Tuesday, May 30, 2006

Can small business use your site?

Internet “usabilty” expert Jakob Nielsen is puzzled.

In an e-mail newsletter article today, he writes about business to business websites – and why they're so hard to use.

“User testing shows that business-to-business websites have substantially lower usability than mainstream consumer sites,” says Nielsen. “If they want to convert more prospects into leads, B2B sites should follow more guidelines and make it easier for prospects to research their offerings.”

Nielsen says many B2B sites are “stuck in the 1990s” in their attitude to the user experience. They emphasize internally focused design and fail to answer customers' main questions.

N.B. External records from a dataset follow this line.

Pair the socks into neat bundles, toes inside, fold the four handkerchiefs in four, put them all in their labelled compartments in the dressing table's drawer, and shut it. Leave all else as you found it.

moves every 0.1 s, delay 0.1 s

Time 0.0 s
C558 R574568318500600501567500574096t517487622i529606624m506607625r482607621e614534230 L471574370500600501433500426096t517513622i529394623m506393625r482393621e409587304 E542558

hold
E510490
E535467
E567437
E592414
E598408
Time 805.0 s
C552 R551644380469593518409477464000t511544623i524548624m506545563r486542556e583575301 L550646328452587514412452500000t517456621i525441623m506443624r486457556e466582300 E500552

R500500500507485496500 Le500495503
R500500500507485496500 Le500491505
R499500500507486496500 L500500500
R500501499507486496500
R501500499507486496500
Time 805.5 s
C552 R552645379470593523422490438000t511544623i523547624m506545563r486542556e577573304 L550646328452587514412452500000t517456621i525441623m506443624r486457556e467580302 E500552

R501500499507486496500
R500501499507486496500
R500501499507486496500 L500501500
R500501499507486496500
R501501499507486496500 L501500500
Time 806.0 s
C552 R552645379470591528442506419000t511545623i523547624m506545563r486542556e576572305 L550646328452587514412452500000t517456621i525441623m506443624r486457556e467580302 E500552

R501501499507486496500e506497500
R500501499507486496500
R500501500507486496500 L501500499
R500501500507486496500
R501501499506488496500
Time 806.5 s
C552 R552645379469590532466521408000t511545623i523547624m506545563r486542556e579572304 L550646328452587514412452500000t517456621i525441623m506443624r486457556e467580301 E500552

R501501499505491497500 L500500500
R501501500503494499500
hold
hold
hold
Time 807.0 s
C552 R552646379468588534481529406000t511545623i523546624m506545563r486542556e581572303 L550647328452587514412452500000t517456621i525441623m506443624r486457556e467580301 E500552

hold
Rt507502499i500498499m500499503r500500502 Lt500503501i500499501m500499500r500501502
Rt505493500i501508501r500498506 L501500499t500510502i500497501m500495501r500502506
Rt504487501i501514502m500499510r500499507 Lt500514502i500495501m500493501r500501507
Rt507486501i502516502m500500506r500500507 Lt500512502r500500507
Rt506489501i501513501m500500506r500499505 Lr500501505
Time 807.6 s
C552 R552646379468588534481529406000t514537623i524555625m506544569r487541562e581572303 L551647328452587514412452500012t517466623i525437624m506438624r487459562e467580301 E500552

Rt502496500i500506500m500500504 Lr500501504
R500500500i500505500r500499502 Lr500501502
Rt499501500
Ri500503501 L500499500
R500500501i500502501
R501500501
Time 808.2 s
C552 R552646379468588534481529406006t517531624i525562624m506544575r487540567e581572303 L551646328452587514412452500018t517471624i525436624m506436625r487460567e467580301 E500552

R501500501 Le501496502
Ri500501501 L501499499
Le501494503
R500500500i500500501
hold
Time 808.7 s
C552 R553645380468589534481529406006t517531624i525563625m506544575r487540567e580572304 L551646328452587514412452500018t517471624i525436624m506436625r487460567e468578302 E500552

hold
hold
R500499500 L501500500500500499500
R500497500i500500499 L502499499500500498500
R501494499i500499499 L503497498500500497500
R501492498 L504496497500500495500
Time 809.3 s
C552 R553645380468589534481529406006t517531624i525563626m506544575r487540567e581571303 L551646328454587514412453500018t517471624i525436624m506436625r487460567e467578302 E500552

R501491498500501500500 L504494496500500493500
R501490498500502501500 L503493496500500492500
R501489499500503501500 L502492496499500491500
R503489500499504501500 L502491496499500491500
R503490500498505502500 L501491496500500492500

“These sites haven't realized that the Web has reversed the company-customer relationship,” says Nielsen. “Most online interactions are demand-driven: you either give people what they want or watch as they abandon your site for the competition's.”

In Nielsen’s user tests, B2B sites earned a mere 58% success rate (measured as the percentage of that time users accomplished their tasks on a site). Mainstream websites had a success rate of 66%.

Here’s the puzzle. “Considering that there's immensely more money at stake for B2B than for business-to-consumer," says Nielsen, "it's astounding that B2B sites offer a much worse user experience.”

For pete's sake, put the customer first.

For Nielsen's full details, click here.

Interested in usability issues? Canada now has its own usability blogger: Dmitry Buterin of Bonasource. He's actually pretty good (so you'd better hope he doesn't find your site). Click here for his blog, Blinking VCR.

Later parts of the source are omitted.